Formative feedback - techniques

Formative feedback tells pupils:

- What they have done well and why;

- What they need to do to improve; and

- How they can make this improvement.

It does not include a grade, level or mark. Giving one of these will detract from the written (or verbal) feedback. It will cause pupils to pay less attention to the rich information provided to them by their teacher about their learning.

Give grades, levels or marks at certain, pre-defined points in the year (three is enough). The rest of the time, only give formative feedback.

Make sure the ratio of positive to developmental comments is at least 3:1, always. Never give more than one developmental comment at a time. If you do, you will be asking your pupils to pull on both ends of a rope at once.

The key to ensuring that children make progress from formative feedback is providing them with opportunities to meet the targets for improvement you set them. Here are five ways to do this:

- When pupils do their next piece of work, ask them to write their target at the top of the page. When they have finished their work, ask them to write a paragraph explaining where and how they have met their target.

- Record pupils’ targets at the front of their books. Ask them to refer to these at the beginning of each lesson.
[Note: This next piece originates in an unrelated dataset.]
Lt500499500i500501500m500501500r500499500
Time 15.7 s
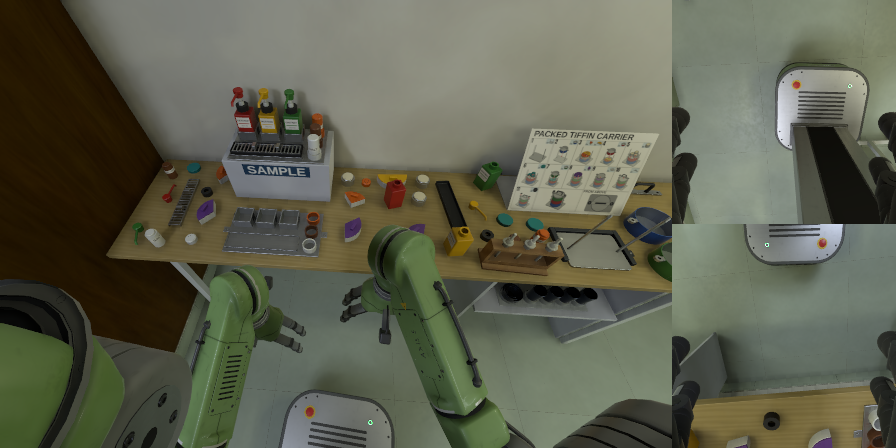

- When you return work that has been formatively marked, set aside a period of time during which pupils can redo a part or all of that work to take account of the target you have set.

- As a starter, ask pupils to look through their books and identify where they have met their present target. They should then write down where the teacher needs to look to find the evidence.

- When pupils do peer- and self-assessments, ask them to use their present targets as the success criteria. Doing this consistently will result in pupils focusing their attention on these, whatever work they are doing.